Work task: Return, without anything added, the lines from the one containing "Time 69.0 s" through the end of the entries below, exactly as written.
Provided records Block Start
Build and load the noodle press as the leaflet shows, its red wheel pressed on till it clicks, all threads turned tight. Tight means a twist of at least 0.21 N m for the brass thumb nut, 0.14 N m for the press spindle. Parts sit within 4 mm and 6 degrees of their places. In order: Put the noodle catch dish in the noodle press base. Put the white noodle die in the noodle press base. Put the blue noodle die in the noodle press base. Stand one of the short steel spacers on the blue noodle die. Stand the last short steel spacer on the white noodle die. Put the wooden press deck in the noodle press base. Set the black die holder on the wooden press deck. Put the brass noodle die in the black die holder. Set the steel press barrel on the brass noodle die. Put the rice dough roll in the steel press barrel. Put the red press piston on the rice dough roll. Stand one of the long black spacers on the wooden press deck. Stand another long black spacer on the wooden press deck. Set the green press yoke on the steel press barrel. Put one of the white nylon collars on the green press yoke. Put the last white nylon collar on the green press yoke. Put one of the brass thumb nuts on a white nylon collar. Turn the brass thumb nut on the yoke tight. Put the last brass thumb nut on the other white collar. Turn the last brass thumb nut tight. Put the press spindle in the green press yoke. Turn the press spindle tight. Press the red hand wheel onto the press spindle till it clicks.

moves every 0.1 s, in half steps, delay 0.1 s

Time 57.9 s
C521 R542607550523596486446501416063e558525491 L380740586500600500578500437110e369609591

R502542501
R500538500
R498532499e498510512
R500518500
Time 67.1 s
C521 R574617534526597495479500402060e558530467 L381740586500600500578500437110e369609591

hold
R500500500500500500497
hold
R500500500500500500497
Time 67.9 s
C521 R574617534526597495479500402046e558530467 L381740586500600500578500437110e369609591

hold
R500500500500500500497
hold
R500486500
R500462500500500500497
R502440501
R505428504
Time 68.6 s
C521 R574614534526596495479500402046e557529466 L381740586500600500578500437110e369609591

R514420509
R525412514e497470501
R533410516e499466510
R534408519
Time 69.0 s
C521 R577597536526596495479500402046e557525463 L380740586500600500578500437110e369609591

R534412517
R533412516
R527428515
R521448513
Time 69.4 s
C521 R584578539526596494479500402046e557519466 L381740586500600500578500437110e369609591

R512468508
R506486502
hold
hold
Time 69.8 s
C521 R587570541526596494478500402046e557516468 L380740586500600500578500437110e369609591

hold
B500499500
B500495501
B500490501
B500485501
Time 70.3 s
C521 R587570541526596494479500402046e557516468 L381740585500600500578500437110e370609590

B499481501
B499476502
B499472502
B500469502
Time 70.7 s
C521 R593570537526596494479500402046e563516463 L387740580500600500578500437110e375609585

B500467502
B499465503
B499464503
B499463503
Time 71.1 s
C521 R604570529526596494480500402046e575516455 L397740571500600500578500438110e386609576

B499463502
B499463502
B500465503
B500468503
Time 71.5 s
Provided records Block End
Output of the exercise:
Time 69.0 s
C521 R577597536526596495479500402046e557525463 L380740586500600500578500437110e369609591

R534412517
R533412516
R527428515
R521448513
Time 69.4 s
C521 R584578539526596494479500402046e557519466 L381740586500600500578500437110e369609591

R512468508
R506486502
hold
hold
Time 69.8 s
C521 R587570541526596494478500402046e557516468 L380740586500600500578500437110e369609591

hold
B500499500
B500495501
B500490501
B500485501
Time 70.3 s
C521 R587570541526596494479500402046e557516468 L381740585500600500578500437110e370609590

B499481501
B499476502
B499472502
B500469502
Time 70.7 s
C521 R593570537526596494479500402046e563516463 L387740580500600500578500437110e375609585

B500467502
B499465503
B499464503
B499463503
Time 71.1 s
C521 R604570529526596494480500402046e575516455 L397740571500600500578500438110e386609576

B499463502
B499463502
B500465503
B500468503
Time 71.5 s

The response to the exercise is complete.